When I first put the door back in position, I noticed that there was a gap between the bottom frame and the floor. Since we step on this all the time, the door frame flexes and this can't be good and can be the reason why the frame was cracked at the corners.

I had to put a shim of some sort under the door, I didn't want to use wood, so I decided to put some more Bondo short-strand FG filler. To get the correct thickness, I simply spread some filler and let the door squeeze it to the appropriate thickness. This way I was sure I got the right thickness. To prevent the door from sticking in the filler, I covered it with groceries plastic bags (FG filler doesn't stick to plastic bags).

Once the filler was set I took the door off, removed the plastic bags, trimmed the excess filler, and I was left with this:



Not super nice, but once the door is back on, nothing of this will be seen, and the bottom of my door frame is now fully supported.

So I finally put the door in place, sealed with butyl tape all around. Then I bolted the step back on, also using butyl. Step is now much more stiff, being bolted in new solid wood.



All is left to do on the door is putting some seals, which is in fact only stick-on closed-cell weather striping.

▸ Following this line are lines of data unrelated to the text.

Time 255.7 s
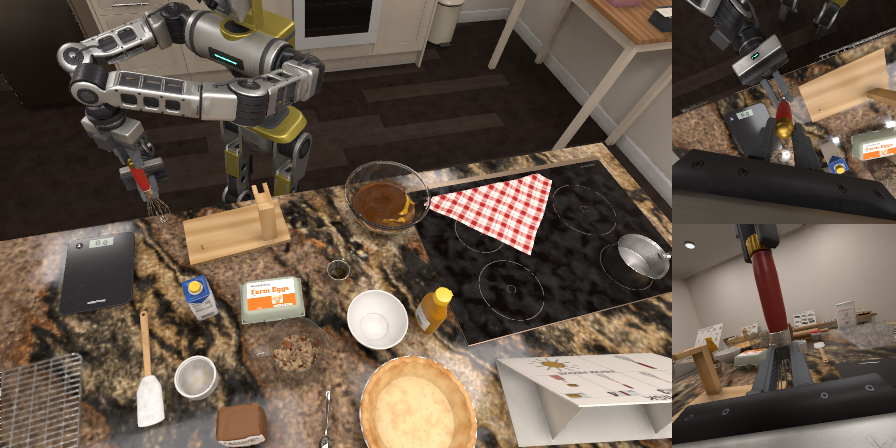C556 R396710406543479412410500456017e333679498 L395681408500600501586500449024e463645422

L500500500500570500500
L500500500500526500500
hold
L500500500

Next was a long overdue cleanup of the interior. Since last fall I've worked inside this trailer without really cleaning or pickup up the wood scraps, old parts, old screws, nails, bolts and nuts, bit of electrical wire or insulation, saw dust, metal shavings, hand tools, power tools, etc. It was getting hard to work in the trailer, and it was about the same in my shop!
So I got everything out, trashed the junk, and we went for a pretty intense cleanup of the interior, something that had never been done since we bought the trailer.



Now the interior reno is almost completely done. All is left is the flooring, and new curtains.